Experience shows that this would mean more exemptions and other special treatment for many of the most undesirable projects such as ethanol plants, feedlots, transmission lines, garbage incinerators and “biomass” burners. It is also absurd because if a proposal was actually green why would it need exemption from rigorous environmental review?
As of this afternoon the MPCA had received only three comments.
R. L. Sauer MD, of Preston, MN, wrote (excerpts):
” … this streamlining can only be at the behest of developers and politicians that consider demonstrating best practices in environmental stewardship a tedious, unnecessary, expensive delay. A delay that cuts into their bottom line with no benefit to the community as a whole.”

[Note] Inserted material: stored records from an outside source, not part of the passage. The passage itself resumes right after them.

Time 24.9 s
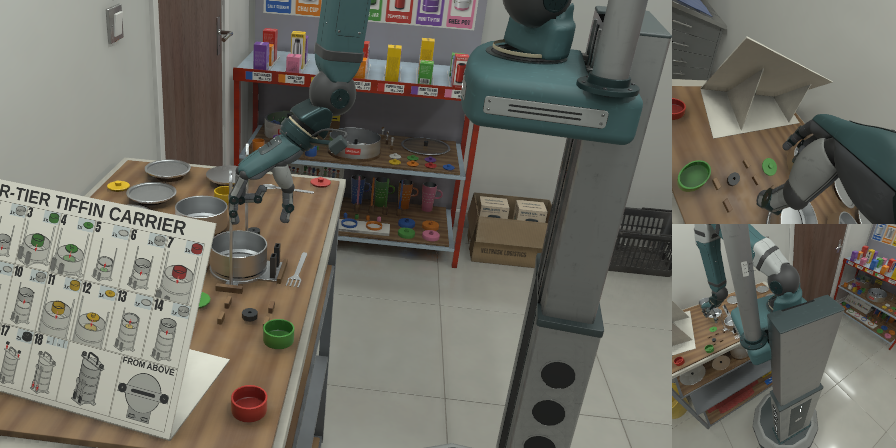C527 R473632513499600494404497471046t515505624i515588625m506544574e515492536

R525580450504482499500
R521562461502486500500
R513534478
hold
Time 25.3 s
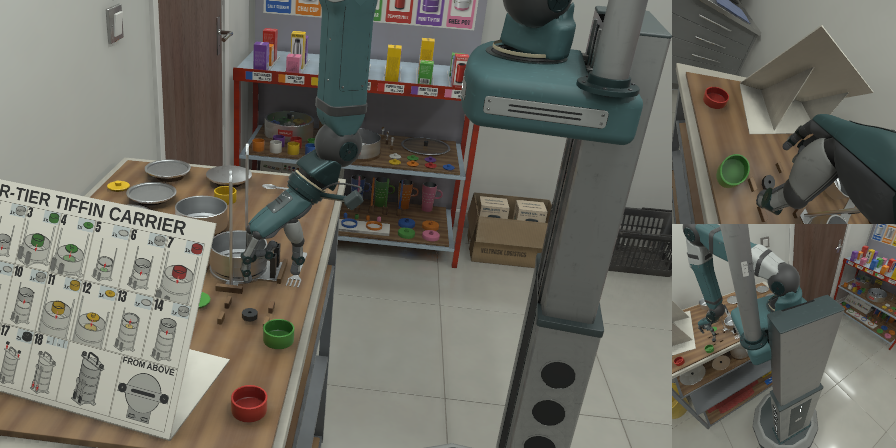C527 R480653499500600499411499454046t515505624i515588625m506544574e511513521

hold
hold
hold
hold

” … those involved with any “streamlining” should look in the mirror every morning and remind themselves that there are 3 million plus “stakeholders” in every project that has any potential to impact the environments air, water, or soil. Short cuts, it is often said, make long delays. In the case of environmental review it may make super fund sites. Worse than that it may make some of those 3 million sick … Removing the citizenry from the ability to petition the court for more extensive review should be discarded as a viable option.”
On the other side, Steve Menden, Vice President, Wenck Associates [A firm that works with developers of polluting facilities such as wood burners] writes:
[Does not like] “Inability of the Env. Rev. process to recognize state priorities – like energy (wind and biomass projects), solid waste incineration etc.” [That is, politically favored industries should get special treatment.]

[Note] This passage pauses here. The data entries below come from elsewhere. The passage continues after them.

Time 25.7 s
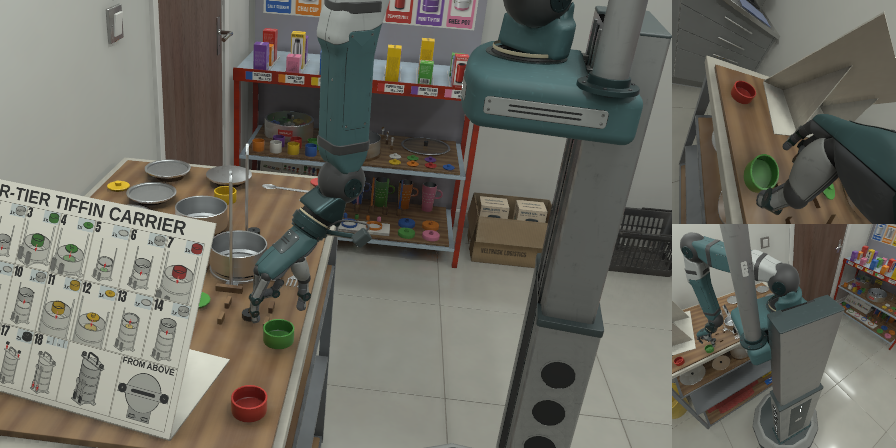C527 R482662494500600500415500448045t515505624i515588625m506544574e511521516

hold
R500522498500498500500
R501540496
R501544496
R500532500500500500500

“Need to find some way to prevent project opponents from using the ER process to slow down/stop a project without jeopardizing the public involvement process – which is important.” [That is, “public involvement” should be feel-good stuff without any real impacts.]
What you can do:
Send Ms. Heffron and Mr. Downing and your state senator and representative an email NOW, indicating your objections to these and any other proposals to weaken the Minnesota environmental review process, and to extend the public comment period at least three weeks.
If you belong to any public-interest organizations, ask them to oppose the proposed “streamlining.”
Some ideas for comments:
1) Changes to the review process must demonstrate that they maintain or improve the environment – not merely result from developer political pressure to eliminate or reduce environmental review;
2) Public input on EAWs can improve projects and have positive results with site specific information on projects that the blanket EQB Rule categories do not address;
3) EAWs should potentially lead to EISs where site specific concerns demonstrate the need for additional study. This is a critical link in the existing process to maintain or improve the environment in specific locations;
4) Delays in project development often result more from the developer’s slow turn around on submitting information or initially submitting incomplete/inaccurate information than from the public input portion of the process.